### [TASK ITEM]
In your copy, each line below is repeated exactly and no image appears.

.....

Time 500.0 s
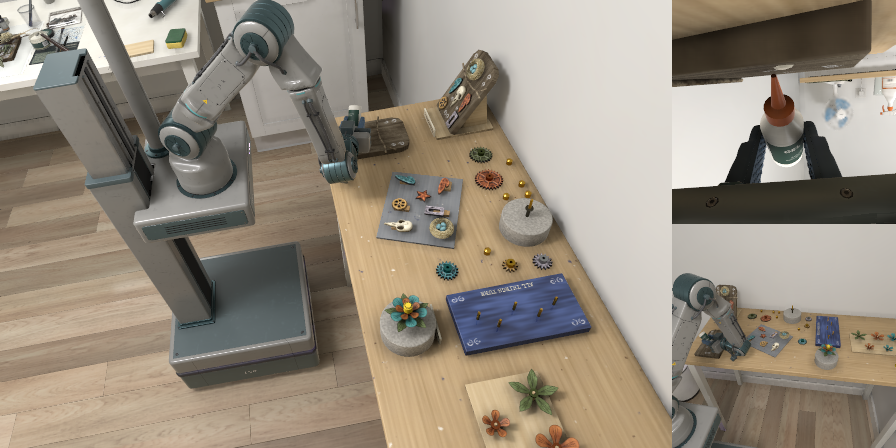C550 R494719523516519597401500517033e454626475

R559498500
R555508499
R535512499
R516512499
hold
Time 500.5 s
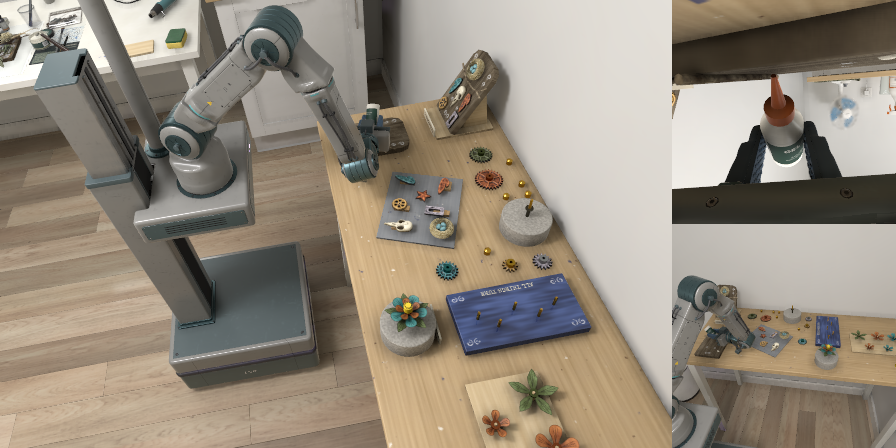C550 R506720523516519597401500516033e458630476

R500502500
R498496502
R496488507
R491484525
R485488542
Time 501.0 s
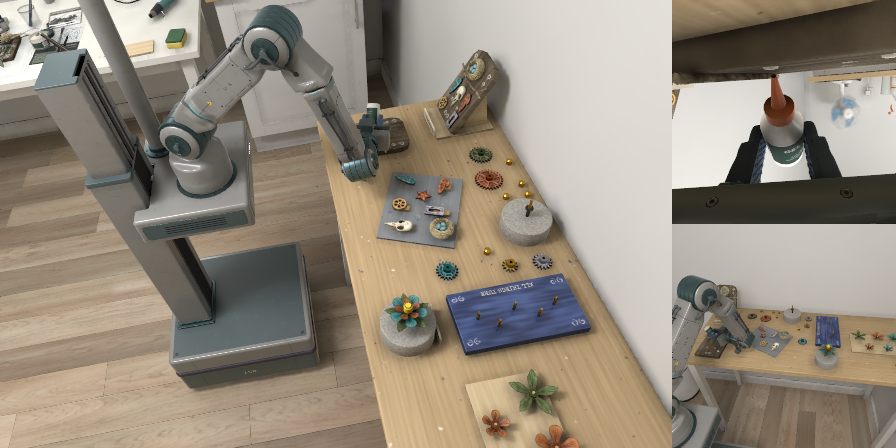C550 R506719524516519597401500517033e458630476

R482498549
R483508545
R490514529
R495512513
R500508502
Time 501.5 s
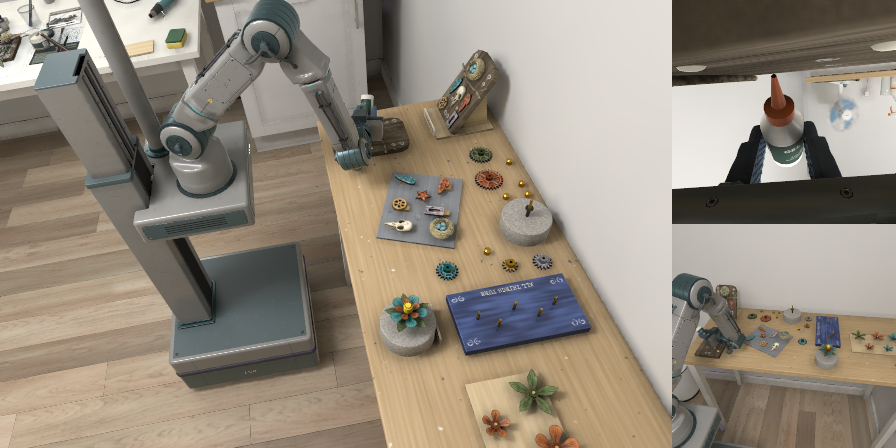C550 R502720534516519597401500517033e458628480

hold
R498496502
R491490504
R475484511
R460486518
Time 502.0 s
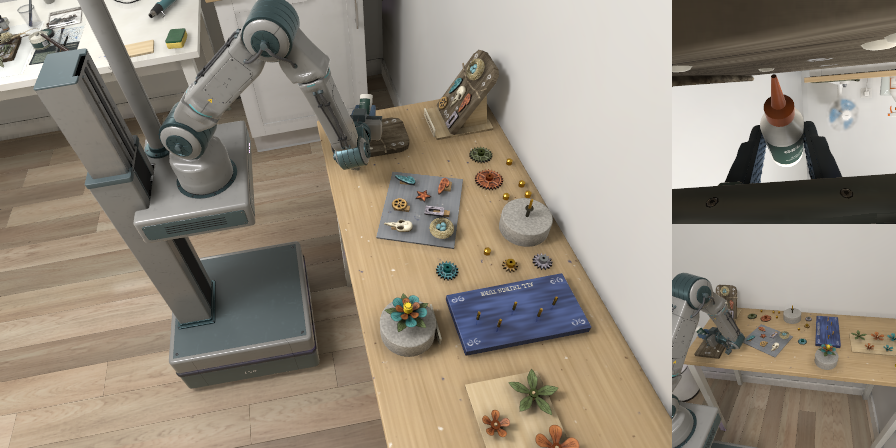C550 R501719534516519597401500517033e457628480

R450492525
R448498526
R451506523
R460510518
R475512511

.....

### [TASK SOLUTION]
Time 500.0 s
C550 R494719523516519597401500517033e454626475

R559498500
R555508499
R535512499
R516512499
hold
Time 500.5 s
C550 R506720523516519597401500516033e458630476

R500502500
R498496502
R496488507
R491484525
R485488542
Time 501.0 s
C550 R506719524516519597401500517033e458630476

R482498549
R483508545
R490514529
R495512513
R500508502
Time 501.5 s
C550 R502720534516519597401500517033e458628480

hold
R498496502
R491490504
R475484511
R460486518
Time 502.0 s
C550 R501719534516519597401500517033e457628480

R450492525
R448498526
R451506523
R460510518
R475512511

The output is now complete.